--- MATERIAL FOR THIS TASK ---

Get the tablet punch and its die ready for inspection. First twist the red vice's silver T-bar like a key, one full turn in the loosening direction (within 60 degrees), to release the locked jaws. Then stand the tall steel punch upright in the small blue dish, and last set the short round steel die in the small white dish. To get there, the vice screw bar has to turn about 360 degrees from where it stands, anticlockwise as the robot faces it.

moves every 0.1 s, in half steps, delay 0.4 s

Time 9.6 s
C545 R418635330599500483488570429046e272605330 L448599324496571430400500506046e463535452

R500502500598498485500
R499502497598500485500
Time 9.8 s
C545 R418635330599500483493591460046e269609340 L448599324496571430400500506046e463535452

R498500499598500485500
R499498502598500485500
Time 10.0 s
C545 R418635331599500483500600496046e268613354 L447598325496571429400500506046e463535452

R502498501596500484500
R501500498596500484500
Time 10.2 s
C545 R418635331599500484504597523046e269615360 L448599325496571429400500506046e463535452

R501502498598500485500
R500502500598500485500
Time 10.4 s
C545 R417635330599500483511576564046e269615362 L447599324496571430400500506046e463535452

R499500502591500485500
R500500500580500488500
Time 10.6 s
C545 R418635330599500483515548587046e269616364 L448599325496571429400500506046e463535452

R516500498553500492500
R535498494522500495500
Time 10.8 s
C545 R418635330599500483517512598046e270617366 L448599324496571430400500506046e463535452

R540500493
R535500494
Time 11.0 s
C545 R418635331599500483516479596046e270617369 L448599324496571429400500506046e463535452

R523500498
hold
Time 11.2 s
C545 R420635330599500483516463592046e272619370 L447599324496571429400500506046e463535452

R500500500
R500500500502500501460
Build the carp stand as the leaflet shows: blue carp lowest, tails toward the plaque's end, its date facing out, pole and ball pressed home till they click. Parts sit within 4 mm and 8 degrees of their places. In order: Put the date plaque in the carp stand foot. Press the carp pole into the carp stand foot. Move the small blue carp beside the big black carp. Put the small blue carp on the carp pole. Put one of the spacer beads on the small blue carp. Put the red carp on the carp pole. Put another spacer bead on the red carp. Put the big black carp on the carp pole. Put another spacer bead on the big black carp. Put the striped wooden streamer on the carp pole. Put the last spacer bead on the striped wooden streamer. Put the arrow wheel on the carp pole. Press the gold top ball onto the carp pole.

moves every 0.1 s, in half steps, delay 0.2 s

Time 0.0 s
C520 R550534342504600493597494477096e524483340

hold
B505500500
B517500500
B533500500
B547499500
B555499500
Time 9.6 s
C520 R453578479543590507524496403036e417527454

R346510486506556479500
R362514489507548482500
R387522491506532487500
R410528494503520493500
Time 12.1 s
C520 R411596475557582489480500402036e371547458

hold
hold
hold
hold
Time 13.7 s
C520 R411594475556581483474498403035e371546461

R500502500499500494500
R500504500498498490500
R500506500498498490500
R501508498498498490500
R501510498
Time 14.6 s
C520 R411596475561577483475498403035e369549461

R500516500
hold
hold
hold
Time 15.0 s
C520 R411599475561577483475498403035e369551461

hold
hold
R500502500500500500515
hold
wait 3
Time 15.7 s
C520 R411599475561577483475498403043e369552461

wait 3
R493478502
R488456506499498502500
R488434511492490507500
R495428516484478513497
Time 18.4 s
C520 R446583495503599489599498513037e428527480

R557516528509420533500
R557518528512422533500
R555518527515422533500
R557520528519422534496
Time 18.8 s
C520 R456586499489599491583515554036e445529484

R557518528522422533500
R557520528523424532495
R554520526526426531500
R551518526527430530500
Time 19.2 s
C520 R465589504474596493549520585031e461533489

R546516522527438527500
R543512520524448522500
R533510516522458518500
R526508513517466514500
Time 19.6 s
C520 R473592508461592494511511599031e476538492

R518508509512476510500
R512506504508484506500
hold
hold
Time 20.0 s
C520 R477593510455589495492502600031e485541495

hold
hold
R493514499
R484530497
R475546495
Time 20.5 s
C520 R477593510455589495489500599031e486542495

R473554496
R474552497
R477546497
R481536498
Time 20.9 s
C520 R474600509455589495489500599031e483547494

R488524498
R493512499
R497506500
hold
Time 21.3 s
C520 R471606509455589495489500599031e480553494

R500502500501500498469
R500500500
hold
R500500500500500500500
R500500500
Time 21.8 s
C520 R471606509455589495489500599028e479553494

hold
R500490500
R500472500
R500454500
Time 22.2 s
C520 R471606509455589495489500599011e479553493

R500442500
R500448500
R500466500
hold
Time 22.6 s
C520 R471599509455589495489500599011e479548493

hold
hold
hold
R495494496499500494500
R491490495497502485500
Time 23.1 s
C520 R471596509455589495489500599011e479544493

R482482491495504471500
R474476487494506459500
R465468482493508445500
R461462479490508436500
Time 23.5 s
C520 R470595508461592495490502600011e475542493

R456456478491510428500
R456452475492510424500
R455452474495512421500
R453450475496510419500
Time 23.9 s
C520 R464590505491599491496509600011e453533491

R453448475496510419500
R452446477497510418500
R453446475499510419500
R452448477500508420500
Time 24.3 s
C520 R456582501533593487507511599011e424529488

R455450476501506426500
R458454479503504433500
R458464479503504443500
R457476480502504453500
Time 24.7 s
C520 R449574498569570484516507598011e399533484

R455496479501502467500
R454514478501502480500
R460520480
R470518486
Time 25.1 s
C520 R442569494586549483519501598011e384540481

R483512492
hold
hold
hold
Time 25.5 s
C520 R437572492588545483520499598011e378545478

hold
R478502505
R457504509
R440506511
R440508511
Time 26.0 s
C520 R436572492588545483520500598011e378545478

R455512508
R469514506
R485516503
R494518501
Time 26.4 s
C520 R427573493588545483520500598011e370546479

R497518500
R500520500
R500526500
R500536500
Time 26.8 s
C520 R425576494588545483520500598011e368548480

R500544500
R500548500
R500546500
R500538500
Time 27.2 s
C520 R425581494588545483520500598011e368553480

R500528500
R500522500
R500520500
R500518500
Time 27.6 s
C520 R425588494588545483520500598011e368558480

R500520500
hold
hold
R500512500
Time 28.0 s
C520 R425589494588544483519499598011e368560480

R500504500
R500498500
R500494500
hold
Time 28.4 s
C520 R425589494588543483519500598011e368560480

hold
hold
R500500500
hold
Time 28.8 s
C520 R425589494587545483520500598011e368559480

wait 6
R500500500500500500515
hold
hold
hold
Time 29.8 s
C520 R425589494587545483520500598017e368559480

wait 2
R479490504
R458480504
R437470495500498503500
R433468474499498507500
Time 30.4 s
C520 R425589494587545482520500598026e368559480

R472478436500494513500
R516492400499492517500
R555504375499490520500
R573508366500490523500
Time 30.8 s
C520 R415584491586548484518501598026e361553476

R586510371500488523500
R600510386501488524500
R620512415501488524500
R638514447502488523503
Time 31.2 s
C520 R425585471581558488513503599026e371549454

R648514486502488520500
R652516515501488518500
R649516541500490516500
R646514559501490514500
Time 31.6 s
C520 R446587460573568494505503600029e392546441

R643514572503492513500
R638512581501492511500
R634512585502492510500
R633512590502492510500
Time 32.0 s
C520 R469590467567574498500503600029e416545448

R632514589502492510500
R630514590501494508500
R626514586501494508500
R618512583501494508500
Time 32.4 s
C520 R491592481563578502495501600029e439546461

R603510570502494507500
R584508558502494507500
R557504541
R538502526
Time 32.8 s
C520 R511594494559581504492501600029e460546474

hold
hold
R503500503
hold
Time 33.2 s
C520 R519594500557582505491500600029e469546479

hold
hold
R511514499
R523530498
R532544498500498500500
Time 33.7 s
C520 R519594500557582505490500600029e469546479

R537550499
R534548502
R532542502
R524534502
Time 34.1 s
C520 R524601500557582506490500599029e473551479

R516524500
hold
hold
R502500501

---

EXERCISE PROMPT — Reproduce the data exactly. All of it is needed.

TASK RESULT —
Get the tablet punch and its die ready for inspection. First twist the red vice's silver T-bar like a key, one full turn in the loosening direction (within 60 degrees), to release the locked jaws. Then stand the tall steel punch upright in the small blue dish, and last set the short round steel die in the small white dish. To get there, the vice screw bar has to turn about 360 degrees from where it stands, anticlockwise as the robot faces it.

moves every 0.1 s, in half steps, delay 0.4 s

Time 9.6 s
C545 R418635330599500483488570429046e272605330 L448599324496571430400500506046e463535452

R500502500598498485500
R499502497598500485500
Time 9.8 s
C545 R418635330599500483493591460046e269609340 L448599324496571430400500506046e463535452

R498500499598500485500
R499498502598500485500
Time 10.0 s
C545 R418635331599500483500600496046e268613354 L447598325496571429400500506046e463535452

R502498501596500484500
R501500498596500484500
Time 10.2 s
C545 R418635331599500484504597523046e269615360 L448599325496571429400500506046e463535452

R501502498598500485500
R500502500598500485500
Time 10.4 s
C545 R417635330599500483511576564046e269615362 L447599324496571430400500506046e463535452

R499500502591500485500
R500500500580500488500
Time 10.6 s
C545 R418635330599500483515548587046e269616364 L448599325496571429400500506046e463535452

R516500498553500492500
R535498494522500495500
Time 10.8 s
C545 R418635330599500483517512598046e270617366 L448599324496571430400500506046e463535452

R540500493
R535500494
Time 11.0 s
C545 R418635331599500483516479596046e270617369 L448599324496571429400500506046e463535452

R523500498
hold
Time 11.2 s
C545 R420635330599500483516463592046e272619370 L447599324496571429400500506046e463535452

R500500500
R500500500502500501460
Build the carp stand as the leaflet shows: blue carp lowest, tails toward the plaque's end, its date facing out, pole and ball pressed home till they click. Parts sit within 4 mm and 8 degrees of their places. In order: Put the date plaque in the carp stand foot. Press the carp pole into the carp stand foot. Move the small blue carp beside the big black carp. Put the small blue carp on the carp pole. Put one of the spacer beads on the small blue carp. Put the red carp on the carp pole. Put another spacer bead on the red carp. Put the big black carp on the carp pole. Put another spacer bead on the big black carp. Put the striped wooden streamer on the carp pole. Put the last spacer bead on the striped wooden streamer. Put the arrow wheel on the carp pole. Press the gold top ball onto the carp pole.

moves every 0.1 s, in half steps, delay 0.2 s

Time 0.0 s
C520 R550534342504600493597494477096e524483340

hold
B505500500
B517500500
B533500500
B547499500
B555499500
Time 9.6 s
C520 R453578479543590507524496403036e417527454

R346510486506556479500
R362514489507548482500
R387522491506532487500
R410528494503520493500
Time 12.1 s
C520 R411596475557582489480500402036e371547458

hold
hold
hold
hold
Time 13.7 s
C520 R411594475556581483474498403035e371546461

R500502500499500494500
R500504500498498490500
R500506500498498490500
R501508498498498490500
R501510498
Time 14.6 s
C520 R411596475561577483475498403035e369549461

R500516500
hold
hold
hold
Time 15.0 s
C520 R411599475561577483475498403035e369551461

hold
hold
R500502500500500500515
hold
wait 3
Time 15.7 s
C520 R411599475561577483475498403043e369552461

wait 3
R493478502
R488456506499498502500
R488434511492490507500
R495428516484478513497
Time 18.4 s
C520 R446583495503599489599498513037e428527480

R557516528509420533500
R557518528512422533500
R555518527515422533500
R557520528519422534496
Time 18.8 s
C520 R456586499489599491583515554036e445529484

R557518528522422533500
R557520528523424532495
R554520526526426531500
R551518526527430530500
Time 19.2 s
C520 R465589504474596493549520585031e461533489

R546516522527438527500
R543512520524448522500
R533510516522458518500
R526508513517466514500
Time 19.6 s
C520 R473592508461592494511511599031e476538492

R518508509512476510500
R512506504508484506500
hold
hold
Time 20.0 s
C520 R477593510455589495492502600031e485541495

hold
hold
R493514499
R484530497
R475546495
Time 20.5 s
C520 R477593510455589495489500599031e486542495

R473554496
R474552497
R477546497
R481536498
Time 20.9 s
C520 R474600509455589495489500599031e483547494

R488524498
R493512499
R497506500
hold
Time 21.3 s
C520 R471606509455589495489500599031e480553494

R500502500501500498469
R500500500
hold
R500500500500500500500
R500500500
Time 21.8 s
C520 R471606509455589495489500599028e479553494

hold
R500490500
R500472500
R500454500
Time 22.2 s
C520 R471606509455589495489500599011e479553493

R500442500
R500448500
R500466500
hold
Time 22.6 s
C520 R471599509455589495489500599011e479548493

hold
hold
hold
R495494496499500494500
R491490495497502485500
Time 23.1 s
C520 R471596509455589495489500599011e479544493

R482482491495504471500
R474476487494506459500
R465468482493508445500
R461462479490508436500
Time 23.5 s
C520 R470595508461592495490502600011e475542493

R456456478491510428500
R456452475492510424500
R455452474495512421500
R453450475496510419500
Time 23.9 s
C520 R464590505491599491496509600011e453533491

R453448475496510419500
R452446477497510418500
R453446475499510419500
R452448477500508420500
Time 24.3 s
C520 R456582501533593487507511599011e424529488

R455450476501506426500
R458454479503504433500
R458464479503504443500
R457476480502504453500
Time 24.7 s
C520 R449574498569570484516507598011e399533484

R455496479501502467500
R454514478501502480500
R460520480
R470518486
Time 25.1 s
C520 R442569494586549483519501598011e384540481

R483512492
hold
hold
hold
Time 25.5 s
C520 R437572492588545483520499598011e378545478

hold
R478502505
R457504509
R440506511
R440508511
Time 26.0 s
C520 R436572492588545483520500598011e378545478

R455512508
R469514506
R485516503
R494518501
Time 26.4 s
C520 R427573493588545483520500598011e370546479

R497518500
R500520500
R500526500
R500536500
Time 26.8 s
C520 R425576494588545483520500598011e368548480

R500544500
R500548500
R500546500
R500538500
Time 27.2 s
C520 R425581494588545483520500598011e368553480

R500528500
R500522500
R500520500
R500518500
Time 27.6 s
C520 R425588494588545483520500598011e368558480

R500520500
hold
hold
R500512500
Time 28.0 s
C520 R425589494588544483519499598011e368560480

R500504500
R500498500
R500494500
hold
Time 28.4 s
C520 R425589494588543483519500598011e368560480

hold
hold
R500500500
hold
Time 28.8 s
C520 R425589494587545483520500598011e368559480

wait 6
R500500500500500500515
hold
hold
hold
Time 29.8 s
C520 R425589494587545483520500598017e368559480

wait 2
R479490504
R458480504
R437470495500498503500
R433468474499498507500
Time 30.4 s
C520 R425589494587545482520500598026e368559480

R472478436500494513500
R516492400499492517500
R555504375499490520500
R573508366500490523500
Time 30.8 s
C520 R415584491586548484518501598026e361553476

R586510371500488523500
R600510386501488524500
R620512415501488524500
R638514447502488523503
Time 31.2 s
C520 R425585471581558488513503599026e371549454

R648514486502488520500
R652516515501488518500
R649516541500490516500
R646514559501490514500
Time 31.6 s
C520 R446587460573568494505503600029e392546441

R643514572503492513500
R638512581501492511500
R634512585502492510500
R633512590502492510500
Time 32.0 s
C520 R469590467567574498500503600029e416545448

R632514589502492510500
R630514590501494508500
R626514586501494508500
R618512583501494508500
Time 32.4 s
C520 R491592481563578502495501600029e439546461

R603510570502494507500
R584508558502494507500
R557504541
R538502526
Time 32.8 s
C520 R511594494559581504492501600029e460546474

hold
hold
R503500503
hold
Time 33.2 s
C520 R519594500557582505491500600029e469546479

hold
hold
R511514499
R523530498
R532544498500498500500
Time 33.7 s
C520 R519594500557582505490500600029e469546479

R537550499
R534548502
R532542502
R524534502
Time 34.1 s
C520 R524601500557582506490500599029e473551479

R516524500
hold
hold
R502500501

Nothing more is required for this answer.